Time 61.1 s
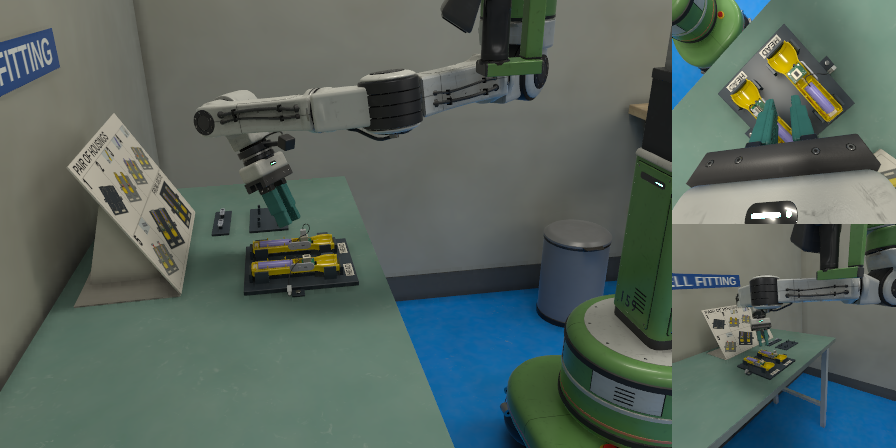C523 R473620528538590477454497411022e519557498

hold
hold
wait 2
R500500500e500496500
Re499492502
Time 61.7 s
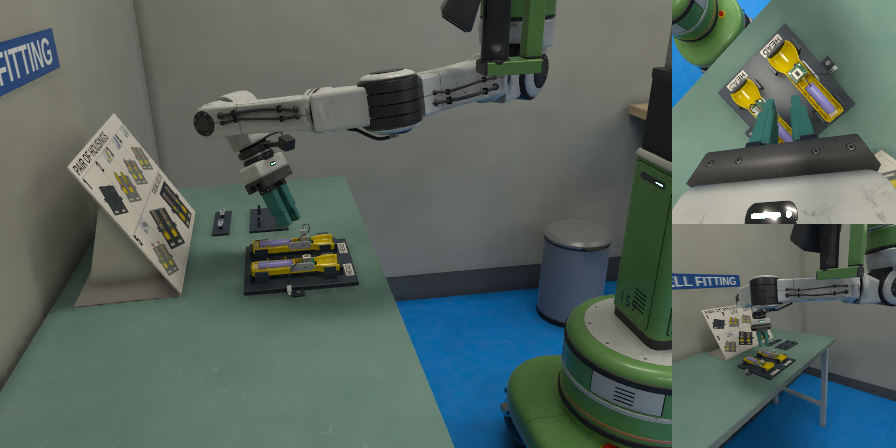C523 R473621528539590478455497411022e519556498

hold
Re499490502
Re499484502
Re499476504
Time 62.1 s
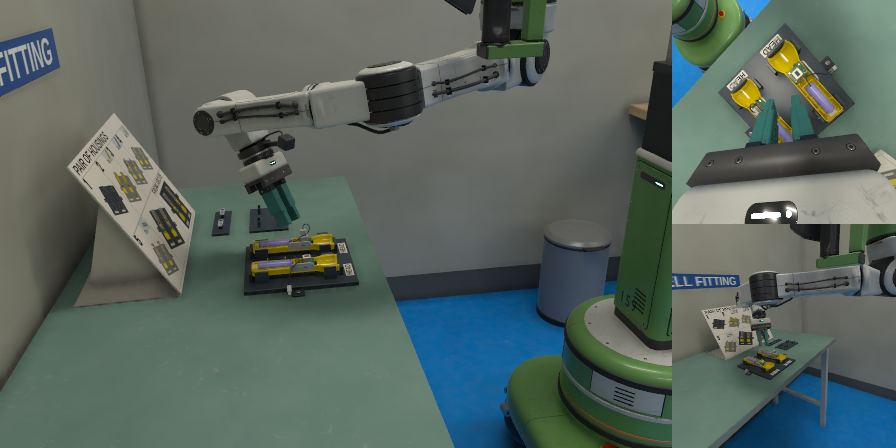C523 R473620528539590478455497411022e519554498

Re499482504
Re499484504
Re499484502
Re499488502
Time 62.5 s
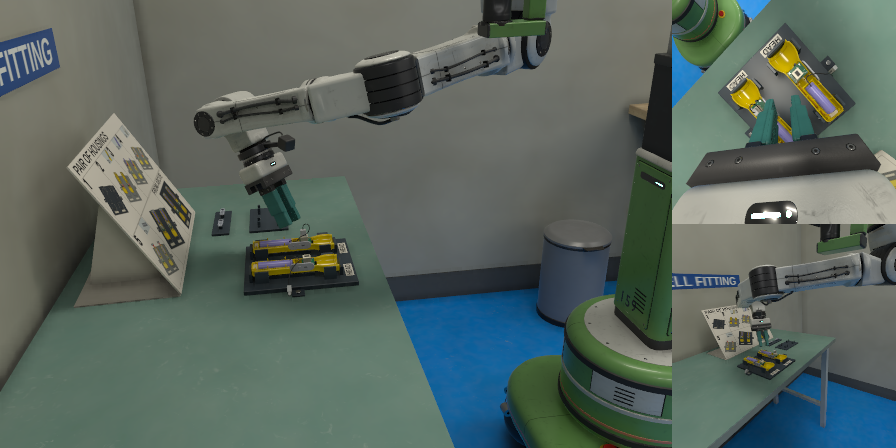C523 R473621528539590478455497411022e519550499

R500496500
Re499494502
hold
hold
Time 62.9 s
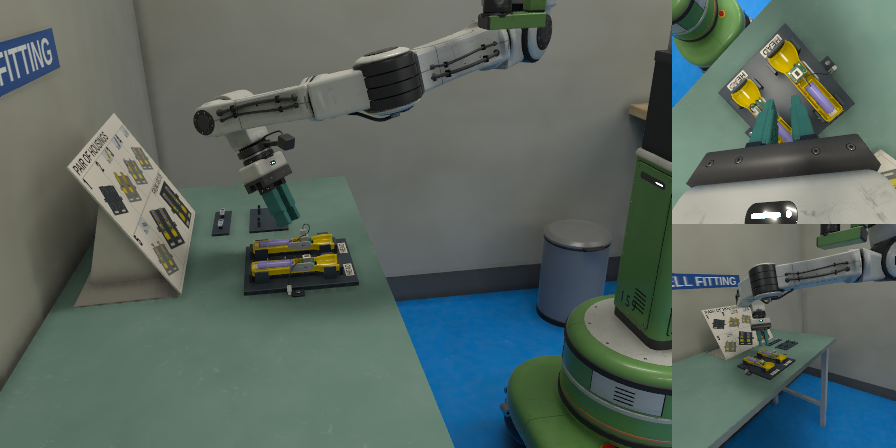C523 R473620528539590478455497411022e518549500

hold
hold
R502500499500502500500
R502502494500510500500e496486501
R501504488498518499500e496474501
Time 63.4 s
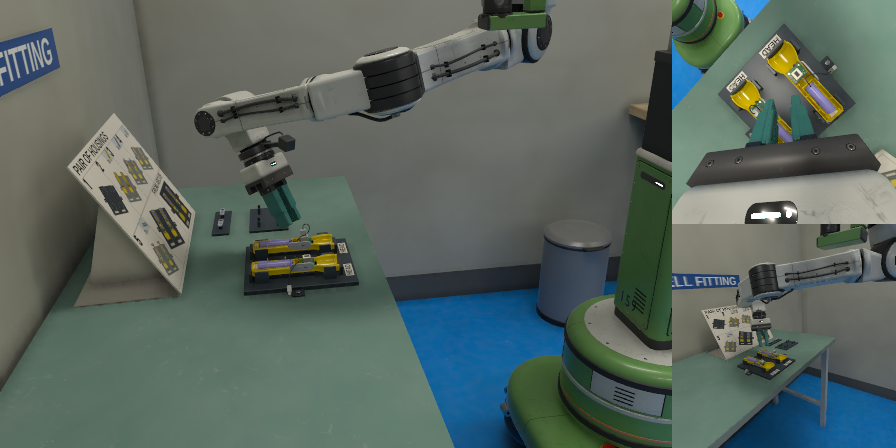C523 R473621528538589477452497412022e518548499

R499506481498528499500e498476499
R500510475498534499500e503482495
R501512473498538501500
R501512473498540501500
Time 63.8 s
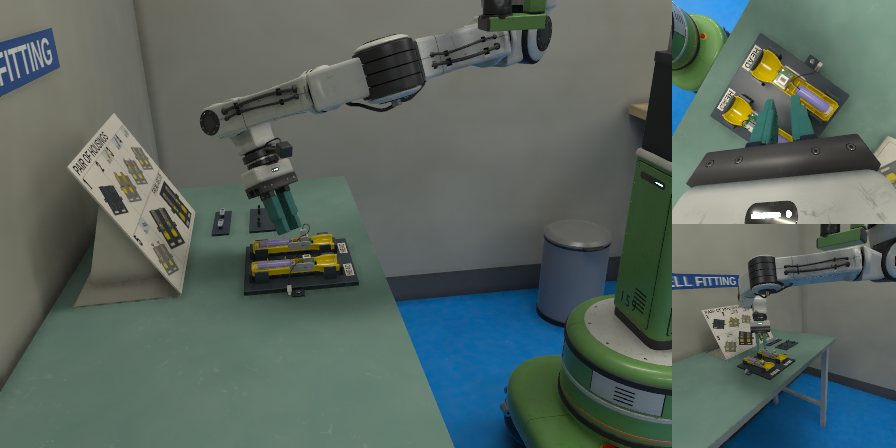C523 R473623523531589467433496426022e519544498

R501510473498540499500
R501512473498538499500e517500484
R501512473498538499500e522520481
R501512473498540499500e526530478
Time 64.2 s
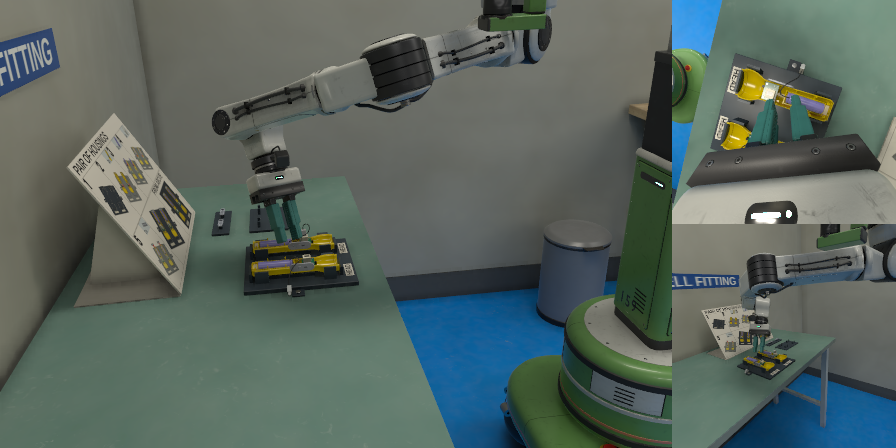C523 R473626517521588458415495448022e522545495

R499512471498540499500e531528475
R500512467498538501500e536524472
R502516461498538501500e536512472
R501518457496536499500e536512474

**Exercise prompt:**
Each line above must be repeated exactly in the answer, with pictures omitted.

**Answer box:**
Time 61.1 s
C523 R473620528538590477454497411022e519557498

hold
hold
wait 2
R500500500e500496500
Re499492502
Time 61.7 s
C523 R473621528539590478455497411022e519556498

hold
Re499490502
Re499484502
Re499476504
Time 62.1 s
C523 R473620528539590478455497411022e519554498

Re499482504
Re499484504
Re499484502
Re499488502
Time 62.5 s
C523 R473621528539590478455497411022e519550499

R500496500
Re499494502
hold
hold
Time 62.9 s
C523 R473620528539590478455497411022e518549500

hold
hold
R502500499500502500500
R502502494500510500500e496486501
R501504488498518499500e496474501
Time 63.4 s
C523 R473621528538589477452497412022e518548499

R499506481498528499500e498476499
R500510475498534499500e503482495
R501512473498538501500
R501512473498540501500
Time 63.8 s
C523 R473623523531589467433496426022e519544498

R501510473498540499500
R501512473498538499500e517500484
R501512473498538499500e522520481
R501512473498540499500e526530478
Time 64.2 s
C523 R473626517521588458415495448022e522545495

R499512471498540499500e531528475
R500512467498538501500e536524472
R502516461498538501500e536512472
R501518457496536499500e536512474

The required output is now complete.